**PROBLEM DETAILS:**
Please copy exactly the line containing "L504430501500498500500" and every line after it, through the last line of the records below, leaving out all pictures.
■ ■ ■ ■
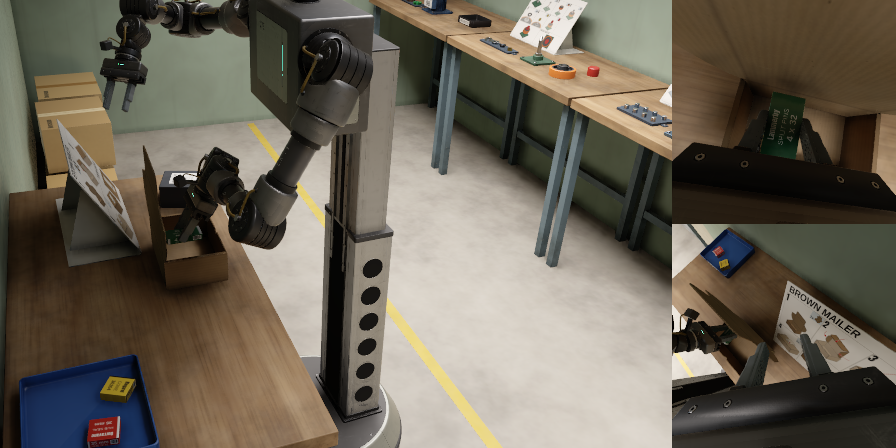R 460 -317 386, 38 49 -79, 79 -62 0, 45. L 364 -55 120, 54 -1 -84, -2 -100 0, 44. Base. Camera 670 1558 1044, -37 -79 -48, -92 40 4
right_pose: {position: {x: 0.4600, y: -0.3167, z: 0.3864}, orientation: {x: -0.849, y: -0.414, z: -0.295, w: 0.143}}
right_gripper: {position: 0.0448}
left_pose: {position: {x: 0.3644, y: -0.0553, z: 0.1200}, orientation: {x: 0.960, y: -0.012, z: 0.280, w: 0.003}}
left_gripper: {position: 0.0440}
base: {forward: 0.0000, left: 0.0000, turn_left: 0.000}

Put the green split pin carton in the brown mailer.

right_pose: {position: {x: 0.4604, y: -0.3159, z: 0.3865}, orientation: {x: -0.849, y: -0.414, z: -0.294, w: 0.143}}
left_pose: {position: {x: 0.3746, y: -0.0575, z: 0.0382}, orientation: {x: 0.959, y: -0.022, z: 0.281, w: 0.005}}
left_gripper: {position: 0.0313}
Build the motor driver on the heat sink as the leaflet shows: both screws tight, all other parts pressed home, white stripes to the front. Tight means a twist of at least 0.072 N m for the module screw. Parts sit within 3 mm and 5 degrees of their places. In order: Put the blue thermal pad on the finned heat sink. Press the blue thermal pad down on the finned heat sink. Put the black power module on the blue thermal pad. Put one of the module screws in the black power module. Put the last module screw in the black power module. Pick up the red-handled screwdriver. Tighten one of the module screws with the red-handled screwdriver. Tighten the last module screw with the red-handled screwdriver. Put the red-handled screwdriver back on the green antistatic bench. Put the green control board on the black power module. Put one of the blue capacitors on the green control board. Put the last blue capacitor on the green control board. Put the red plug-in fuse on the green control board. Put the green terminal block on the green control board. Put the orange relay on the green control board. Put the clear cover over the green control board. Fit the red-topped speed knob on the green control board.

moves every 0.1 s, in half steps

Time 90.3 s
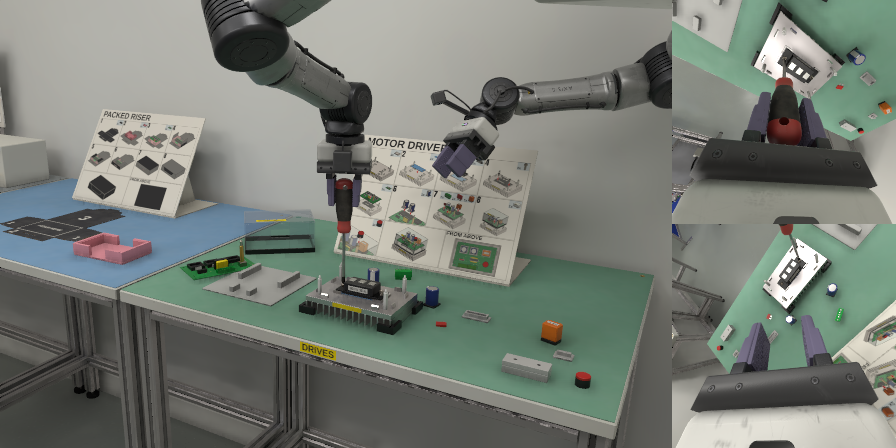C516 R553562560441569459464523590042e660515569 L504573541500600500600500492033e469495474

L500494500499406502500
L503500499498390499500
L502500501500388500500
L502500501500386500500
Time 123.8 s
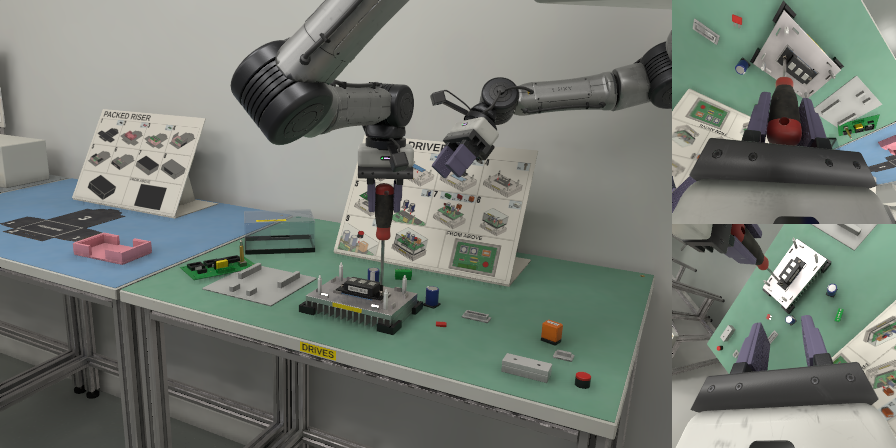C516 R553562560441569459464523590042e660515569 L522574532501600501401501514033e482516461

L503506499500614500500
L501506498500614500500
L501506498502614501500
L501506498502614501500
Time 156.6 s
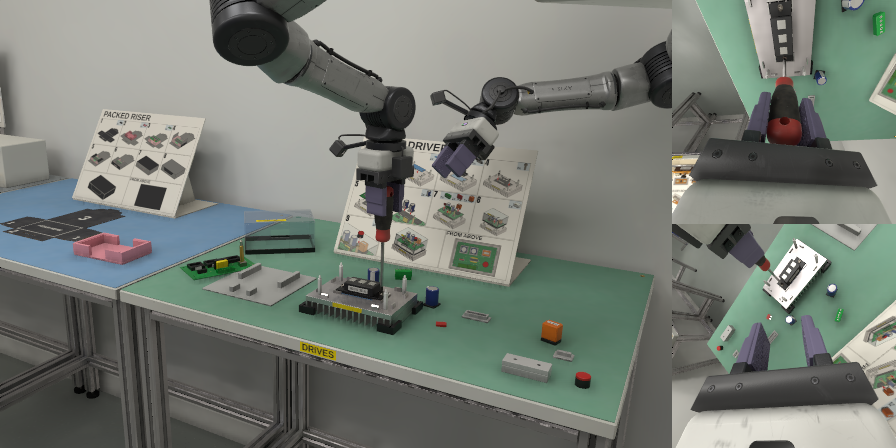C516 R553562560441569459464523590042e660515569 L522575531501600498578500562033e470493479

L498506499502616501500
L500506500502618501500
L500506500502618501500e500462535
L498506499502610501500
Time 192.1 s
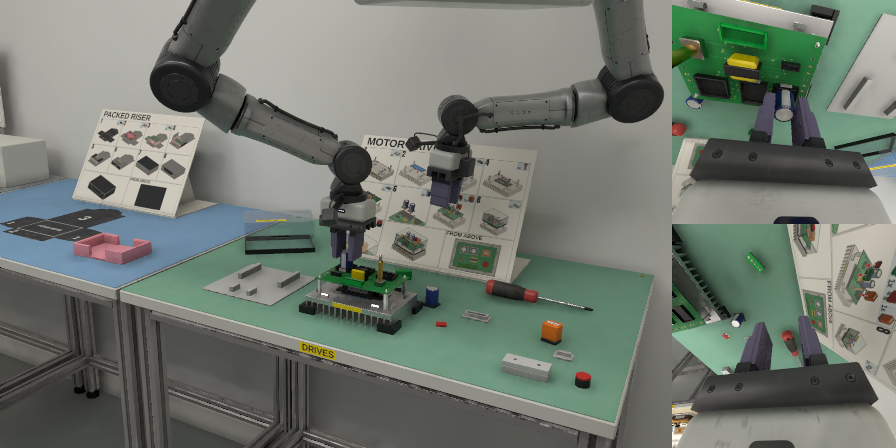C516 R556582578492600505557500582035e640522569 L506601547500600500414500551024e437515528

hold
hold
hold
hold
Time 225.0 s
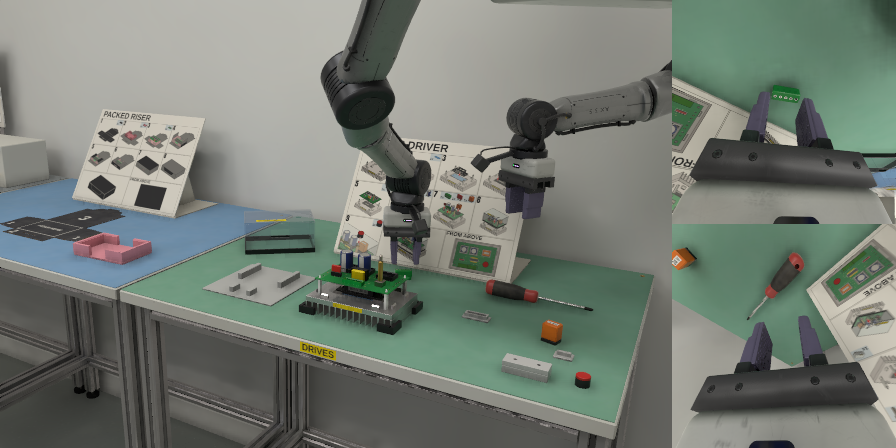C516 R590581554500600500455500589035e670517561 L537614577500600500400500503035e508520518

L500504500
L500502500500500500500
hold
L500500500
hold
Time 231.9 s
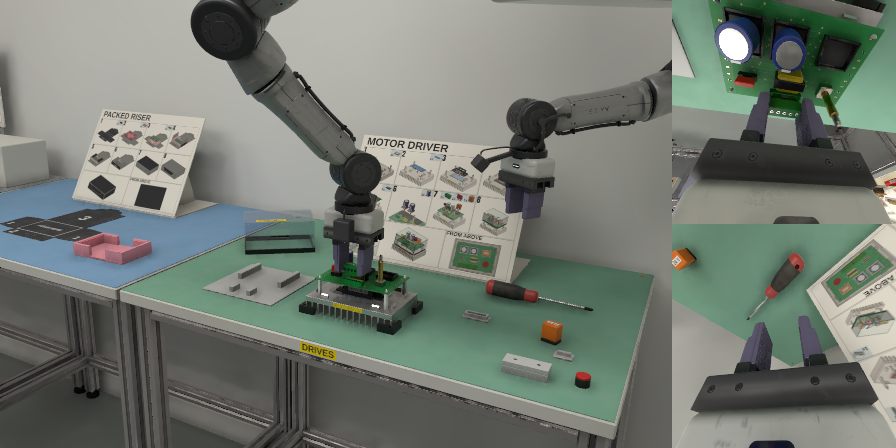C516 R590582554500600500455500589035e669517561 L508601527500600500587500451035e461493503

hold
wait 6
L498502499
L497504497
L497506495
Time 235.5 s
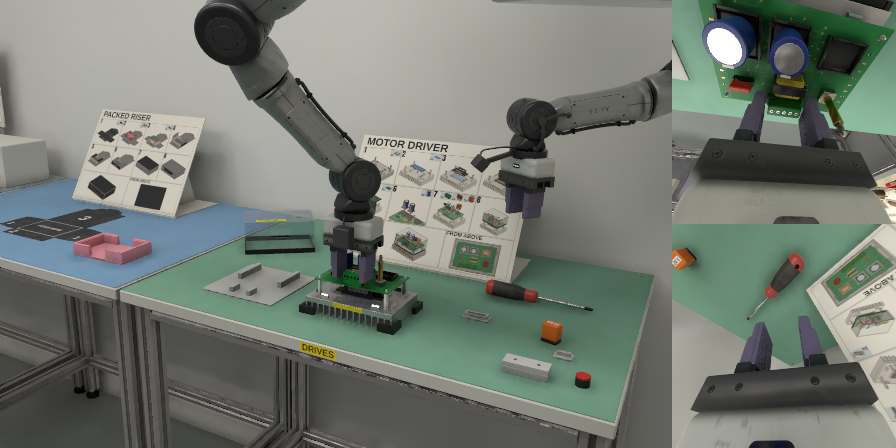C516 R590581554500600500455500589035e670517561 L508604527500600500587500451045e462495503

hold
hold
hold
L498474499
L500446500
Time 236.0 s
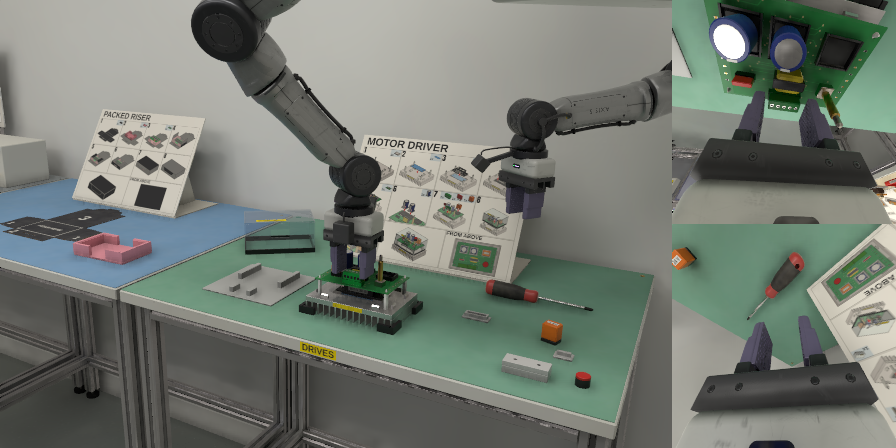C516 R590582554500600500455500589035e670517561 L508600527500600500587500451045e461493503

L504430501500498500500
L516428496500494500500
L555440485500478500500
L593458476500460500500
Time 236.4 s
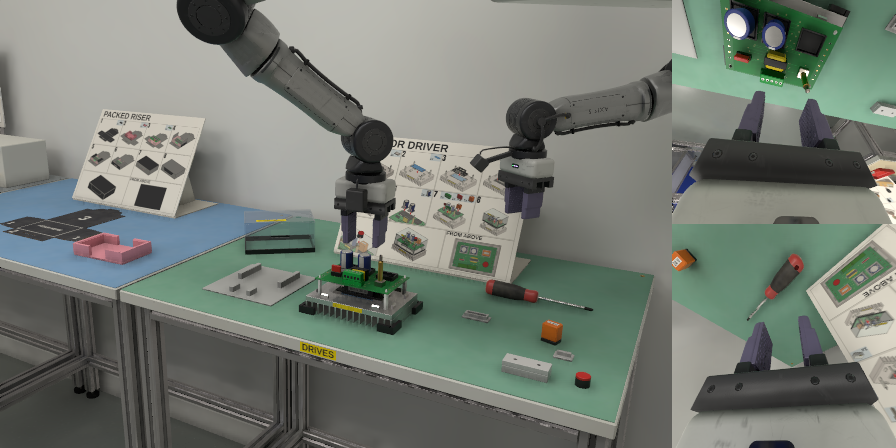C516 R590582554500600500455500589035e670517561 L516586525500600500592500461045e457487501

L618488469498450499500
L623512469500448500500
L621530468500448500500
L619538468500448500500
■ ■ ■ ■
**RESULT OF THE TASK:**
L504430501500498500500
L516428496500494500500
L555440485500478500500
L593458476500460500500
Time 236.4 s
C516 R590582554500600500455500589035e670517561 L516586525500600500592500461045e457487501

L618488469498450499500
L623512469500448500500
L621530468500448500500
L619538468500448500500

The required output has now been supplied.